Such a check valve is commercially available from Nupro, as a
CH-Series--Stainless check valve.
[0094] The pressure reduction valve 54 is disposed downstream from
the check valve 52. Preferably, the pressure reduction valve 54 is
configured to reduce a pressure of a pressurized fluid from the
storage portion 22 to a pressure no greater than about 55 psi, in
an exemplary embodiment. Additionally, the pressure reduction valve
54 can be adjustable. For example, the pressure reduction valve 54
can be configured to allow a user to adjust the pressure output of
the valve 54. Such a configuration can include an adjustment screw
(not shown). The screw can be mounted on the interior or exterior
of the container 10. Such a pressure reduction valve is
commercially available from Victor Equipment as the SR250D-540
model.
[0095] The relief valve 56 is disposed downstream from the pressure
reducer valve 54. Preferably, the pressure relief valve 56 is
configured to relieve excessive pressure in the discharge portion
24. In an exemplary embodiment, the pressure relief valve 56 is
configured to vent fluid from the discharge portion 24 if the fluid
reaches a pressure greater than about 60 psi. Such a relief valve
is commercially available from Nupro as the SS-8CPA2 or SS-4CPA2
relief valves.
[0096] The pressure gauge 54 is disposed downstream of the pressure
relief valve 56. Preferably, the pressure gauge 58 is disposed so
as to be visible from an exterior of the outer surface 20.
[0097] Finally, the outlet ports 60 are disposed downstream from
the pressure gauge 58. In the illustrated embodiment, there are
three outlet ports 60. However, any number of outlet ports can be
provided. In an exemplary embodiment, the outlet ports 60 can be
Schraeder quick connect fittings, model no. 69-201-34.
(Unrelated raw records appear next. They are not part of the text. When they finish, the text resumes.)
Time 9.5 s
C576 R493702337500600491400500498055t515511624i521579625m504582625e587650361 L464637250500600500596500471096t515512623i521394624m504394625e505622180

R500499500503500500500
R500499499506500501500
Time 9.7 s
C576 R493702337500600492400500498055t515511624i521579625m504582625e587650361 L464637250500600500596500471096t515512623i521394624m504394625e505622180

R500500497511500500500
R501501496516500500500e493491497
[0098] When filling the container 10, for example, when the
pressure vessels 12, 14, are empty or have only about 25 psi of
fluid stored therein, the valve 44 is first placed in the "vent"
position. Additionally, one should ensure that the shut-off valves
38 and 40 are in the open position. Then, a pressurized fluid
supply is connected to the input port 42. Initially, the supply
should be in the off position while the conduit is connected to the
input port 42.
[0099] After the supply is connected to the input port 42, the
valve 44 is moved to the open position. At this point, the supply
of the pressurized fluid should be introduced slowly. Additionally,
the fill rate of fluid being introduced into the container 10
should not exceed about 200 psi per minute. Preferably, the
restriction device 48, as noted above, is configured so as to limit
the fill rate to about 200 psi per minute where the pressurized
fluid is oxygen.
[0100] The container 10 can be filled until the design pressure is
reached. For example, in an exemplary embodiment, the pressure
vessels 12, 14 have a design pressure of about 3000 psi. Thus, when
the pressure vessels 12, 14 are filled to 3000 psi, the supply to
the filling portion 26 should be stopped.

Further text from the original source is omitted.